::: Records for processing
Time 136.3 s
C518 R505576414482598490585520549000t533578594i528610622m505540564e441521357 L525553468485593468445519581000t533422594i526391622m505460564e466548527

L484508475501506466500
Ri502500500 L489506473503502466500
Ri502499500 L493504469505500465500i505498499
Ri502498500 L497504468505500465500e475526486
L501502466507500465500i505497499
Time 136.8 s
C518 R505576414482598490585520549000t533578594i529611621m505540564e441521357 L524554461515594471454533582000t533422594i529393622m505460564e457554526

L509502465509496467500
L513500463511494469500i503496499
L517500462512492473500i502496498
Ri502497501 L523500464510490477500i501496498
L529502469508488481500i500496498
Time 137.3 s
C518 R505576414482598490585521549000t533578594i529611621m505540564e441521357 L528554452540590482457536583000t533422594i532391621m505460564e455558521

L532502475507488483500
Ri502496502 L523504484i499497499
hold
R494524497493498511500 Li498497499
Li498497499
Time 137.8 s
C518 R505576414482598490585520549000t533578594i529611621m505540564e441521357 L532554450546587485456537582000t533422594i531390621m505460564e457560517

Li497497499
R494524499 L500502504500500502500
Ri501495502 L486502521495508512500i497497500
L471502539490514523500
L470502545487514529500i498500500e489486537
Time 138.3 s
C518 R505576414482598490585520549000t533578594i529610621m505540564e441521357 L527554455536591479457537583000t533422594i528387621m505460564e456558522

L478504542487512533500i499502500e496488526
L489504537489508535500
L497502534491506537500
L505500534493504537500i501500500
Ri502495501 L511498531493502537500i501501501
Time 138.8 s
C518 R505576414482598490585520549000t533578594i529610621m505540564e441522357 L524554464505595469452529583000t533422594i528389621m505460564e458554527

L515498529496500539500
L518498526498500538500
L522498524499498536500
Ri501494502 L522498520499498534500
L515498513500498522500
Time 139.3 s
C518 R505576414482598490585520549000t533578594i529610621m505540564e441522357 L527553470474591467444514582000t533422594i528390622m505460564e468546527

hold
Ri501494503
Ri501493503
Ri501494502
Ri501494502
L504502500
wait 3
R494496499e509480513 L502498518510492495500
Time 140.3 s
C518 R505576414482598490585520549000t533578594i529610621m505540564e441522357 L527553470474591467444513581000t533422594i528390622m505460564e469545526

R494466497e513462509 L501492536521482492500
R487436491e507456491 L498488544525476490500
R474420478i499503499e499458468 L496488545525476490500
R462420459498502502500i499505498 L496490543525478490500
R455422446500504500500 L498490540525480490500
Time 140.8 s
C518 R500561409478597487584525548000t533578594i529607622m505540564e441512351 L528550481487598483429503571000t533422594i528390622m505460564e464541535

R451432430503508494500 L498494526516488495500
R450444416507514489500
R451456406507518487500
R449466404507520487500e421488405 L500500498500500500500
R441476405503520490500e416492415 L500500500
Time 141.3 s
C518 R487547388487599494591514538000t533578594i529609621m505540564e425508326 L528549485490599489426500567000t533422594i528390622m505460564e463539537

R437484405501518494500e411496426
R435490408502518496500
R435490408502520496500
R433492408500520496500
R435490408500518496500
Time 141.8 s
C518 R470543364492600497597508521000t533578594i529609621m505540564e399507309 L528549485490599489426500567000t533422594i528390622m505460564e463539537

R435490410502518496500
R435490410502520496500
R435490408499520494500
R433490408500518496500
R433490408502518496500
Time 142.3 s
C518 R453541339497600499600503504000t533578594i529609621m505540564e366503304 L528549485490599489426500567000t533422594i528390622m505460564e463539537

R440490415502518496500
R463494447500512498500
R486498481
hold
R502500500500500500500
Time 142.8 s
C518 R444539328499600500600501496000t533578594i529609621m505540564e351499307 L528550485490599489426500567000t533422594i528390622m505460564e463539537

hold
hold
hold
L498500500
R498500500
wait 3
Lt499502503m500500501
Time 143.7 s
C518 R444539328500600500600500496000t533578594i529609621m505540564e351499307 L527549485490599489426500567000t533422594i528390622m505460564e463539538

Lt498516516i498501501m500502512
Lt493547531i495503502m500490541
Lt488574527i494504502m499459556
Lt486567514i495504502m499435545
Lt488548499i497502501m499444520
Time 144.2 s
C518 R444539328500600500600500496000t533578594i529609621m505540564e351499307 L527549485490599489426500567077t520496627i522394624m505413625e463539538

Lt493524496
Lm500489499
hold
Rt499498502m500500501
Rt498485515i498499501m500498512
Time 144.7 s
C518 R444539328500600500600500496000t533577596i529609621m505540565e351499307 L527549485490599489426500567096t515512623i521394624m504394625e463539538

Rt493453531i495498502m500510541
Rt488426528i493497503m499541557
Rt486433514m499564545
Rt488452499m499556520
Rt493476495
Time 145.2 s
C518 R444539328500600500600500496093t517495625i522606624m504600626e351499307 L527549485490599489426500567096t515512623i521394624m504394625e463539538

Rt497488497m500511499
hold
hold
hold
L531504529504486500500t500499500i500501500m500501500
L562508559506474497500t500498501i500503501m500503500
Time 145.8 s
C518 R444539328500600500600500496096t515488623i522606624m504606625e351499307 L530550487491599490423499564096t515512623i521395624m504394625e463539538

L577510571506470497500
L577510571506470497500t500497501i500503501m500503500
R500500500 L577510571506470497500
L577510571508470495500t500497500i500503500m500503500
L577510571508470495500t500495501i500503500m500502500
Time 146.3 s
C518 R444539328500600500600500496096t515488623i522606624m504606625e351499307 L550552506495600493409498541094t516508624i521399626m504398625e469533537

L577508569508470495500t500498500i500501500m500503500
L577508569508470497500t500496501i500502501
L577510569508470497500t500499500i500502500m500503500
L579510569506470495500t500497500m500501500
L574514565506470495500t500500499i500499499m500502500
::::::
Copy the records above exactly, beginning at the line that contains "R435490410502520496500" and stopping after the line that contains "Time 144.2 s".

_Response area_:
R435490410502520496500
R435490408499520494500
R433490408500518496500
R433490408502518496500
Time 142.3 s
C518 R453541339497600499600503504000t533578594i529609621m505540564e366503304 L528549485490599489426500567000t533422594i528390622m505460564e463539537

R440490415502518496500
R463494447500512498500
R486498481
hold
R502500500500500500500
Time 142.8 s
C518 R444539328499600500600501496000t533578594i529609621m505540564e351499307 L528550485490599489426500567000t533422594i528390622m505460564e463539537

hold
hold
hold
L498500500
R498500500
wait 3
Lt499502503m500500501
Time 143.7 s
C518 R444539328500600500600500496000t533578594i529609621m505540564e351499307 L527549485490599489426500567000t533422594i528390622m505460564e463539538

Lt498516516i498501501m500502512
Lt493547531i495503502m500490541
Lt488574527i494504502m499459556
Lt486567514i495504502m499435545
Lt488548499i497502501m499444520
Time 144.2 s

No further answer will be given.